Annabelle’s hospital stay did me in.
Not that I was doing fabulous before.
But Krista = stress eater, and when you are sitting with your child in the hospital, eating chocolate and drinking Dr. Pepper just plain helps, I gotta be honest.
Then I came home, determined to “right the wrong” I had done to my body.
What ensued was a rapid spiral downward into the land of eating-whatever-I-want.
So yes, I’ve gained about 3 to 4 pounds.
I KNOW it could have been worse.
I would love to tell you that writing this today, I’m on a much better trend. Yeah, but I’m not. I’m struggling… big time.
In fact, I had full plans to pretend like Skinny Friday never existed so I could struggle with this in the privacy of my own home.
But then I called myself a big-honkin’ chicken and sat my rear-end down in my computer chair and made myself confess my gluttony sins to my whole readership. Confession — check.

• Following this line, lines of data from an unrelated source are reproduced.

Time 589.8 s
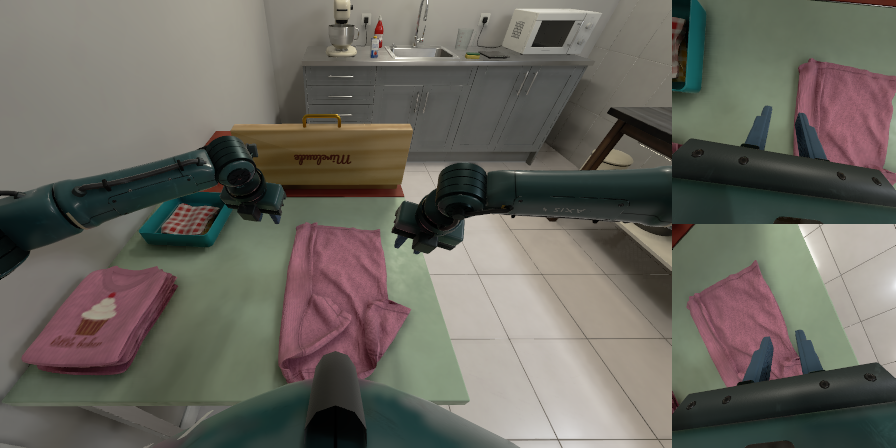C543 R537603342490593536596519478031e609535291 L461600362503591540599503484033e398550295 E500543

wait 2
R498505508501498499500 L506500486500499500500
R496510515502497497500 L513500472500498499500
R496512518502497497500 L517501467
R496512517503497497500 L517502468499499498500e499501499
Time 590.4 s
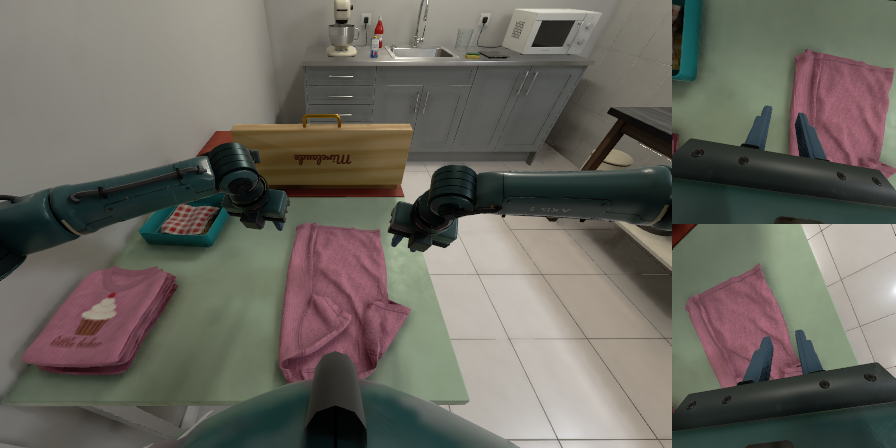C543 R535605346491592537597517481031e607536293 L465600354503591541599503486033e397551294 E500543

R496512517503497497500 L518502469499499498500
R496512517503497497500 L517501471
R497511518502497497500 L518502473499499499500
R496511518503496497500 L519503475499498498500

What I need, I think, is a goal. I’m a goal person, I work well with something to look forward to.
Long term goal is that I want to look hot for my book launch in September. Okay, wiping my tears of laughter here… if you know ANYTHING about me, you know that the thought of me trying to look “hot” is, well, just hilarious. So let’s rephrase: I don’t want to look like a beached-whale at my book launch. Yes, yes, that is much better.
Short-term goal: I want to fit into a smaller size dress/outfit for Easter. I don’t care how smaller, just smaller.
So there you have it. My goals. Wish me luck!
Do you have some goals to share? Have you dropped off the skinny Friday bandwagon too? Have you kept up even while I took an Annabelle-eating-binge-hiatus?